From: POW-MIA InterNetwork

Date: April 25, 2003

"Korean War prisoners remember grueling experience 50 years on
BEIJING (AFP)

As the Korean peninsula teeters precariously ahead of still uncertain US-China-North Korea talks this week, a 50-year anniversary is reminding veterans on both sides of the Pacific about the human cost of armed conflict.

In late April 1953, the two sides in the Korean War, who had been killing each other for nearly three years, began exchanging sick and wounded prisoners in what was nicknamed operation "Little Switch".

Although that operation, along with the entire conflict, has faded into history, the men who experienced it are still deeply divided over what happened in POW camps on either side.

"We didn't kill POWs," 76-year-old Kim Thae Hwa, a North Korean veteran, told AFP during a recent reporting trip to Pyongyang. "We treated them well. If they fell ill, we gave them medical care."

Kim's recollection, perhaps blurred by the passage of five decades and distorted by government propaganda, is contradicted by numerous accounts of summary executions of US prisoners, especially early in the war.

Those Americans who did make it to the North Korean hinterland in late 1950 faced grueling winter months when a large number succumbed to disease, starvation or maltreatment.

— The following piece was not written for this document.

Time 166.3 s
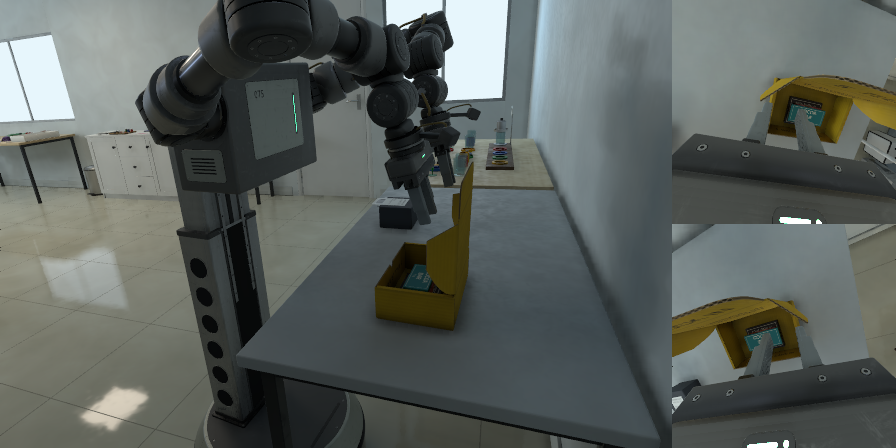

"I probably wouldn't have survived if I had been captured by the North Koreans," said Daniel Fenton, who was taken prisoner as a 24-year-old US Army corporal by the Chinese in April the following year.

"The North Koreans were brutal."

The Chinese, who deployed hundreds of thousands of troops on the peninsula to prevent US victory in the war, generally treated prisoners better than the North Koreans, historians agree.

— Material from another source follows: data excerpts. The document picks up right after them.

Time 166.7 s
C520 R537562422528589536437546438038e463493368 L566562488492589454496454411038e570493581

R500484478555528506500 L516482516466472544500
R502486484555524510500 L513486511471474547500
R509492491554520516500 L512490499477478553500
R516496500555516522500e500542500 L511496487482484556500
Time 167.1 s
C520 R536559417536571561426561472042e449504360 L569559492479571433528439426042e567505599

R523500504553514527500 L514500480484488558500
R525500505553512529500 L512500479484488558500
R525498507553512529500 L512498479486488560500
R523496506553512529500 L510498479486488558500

But even the Chinese-run POW camps along the Yalu River that separates China from North Korea were a savage experience for the inmates.

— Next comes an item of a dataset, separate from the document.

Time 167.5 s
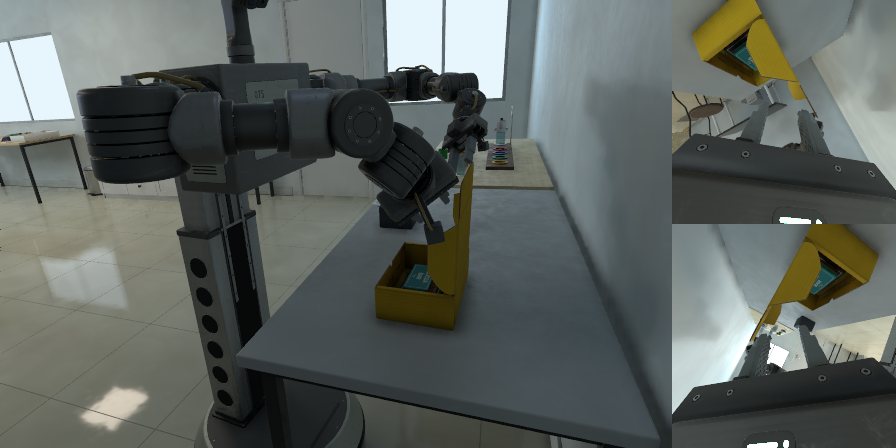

"We had no meat and no fresh vegetables for over a year, and we had a lot of trouble because of lack of vitamins," said Fenton, who now lives in Florida. "I lost about one third of my body weight."

Mirroring Fenton's experience, Xie Shengdao was a 20-year-old Chinese private who was wounded in the thigh during fierce battles in July 1951, falling into American hands shortly afterwards.

"The first US soldiers we came across treated us very harshly, and kicked us with their heavy leather boots," he said.

"Later, one of their officers discovered I was wounded and I was transported to a field hospital behind the frontline."

While in hospital, Xie was interrogated by an American officer, who offered the young Chinese canned food.

Xie refused, remembering he had been told by his officers that food offered by the Americans was poisoned.

"Then the American took a mouthful from the can and said, If you die, Ill die too. Only then I dared eat," said Xie. "It was my first meal in seven or eight days."

Xie and Fenton both missed out on operation "Little Switch", and had to wait for "Big Switch", which was implemented from August 1953 and repatriated all POWs who wanted to return home.

During 28 months in captivity, Fenton and his fellow inmates gradually were accustomed to a routine that mixed hard physical work with tremendous boredom.

Every day the prisoners had to climb eight kilometers (five miles) up the mountainside to look for fuel.

Back in the camp they were given only Communist propaganda literature to read.

As an ordinary enlisted soldier, Fenton was never beaten or kicked, although higher-raking prisoners were physically abused, he said.

Instead, he was subjected to indoctrination or "brain-washing", then a newly-coined term, as political officers of the Chinese army tried to convince the prisoners about the blessings of communism.

"We had to endure four-hour sessions in sub-zero temperatures, two hours in Chinese, and two hours when what they said was translated into English," he said.

© 2003 Agence France-Presse. "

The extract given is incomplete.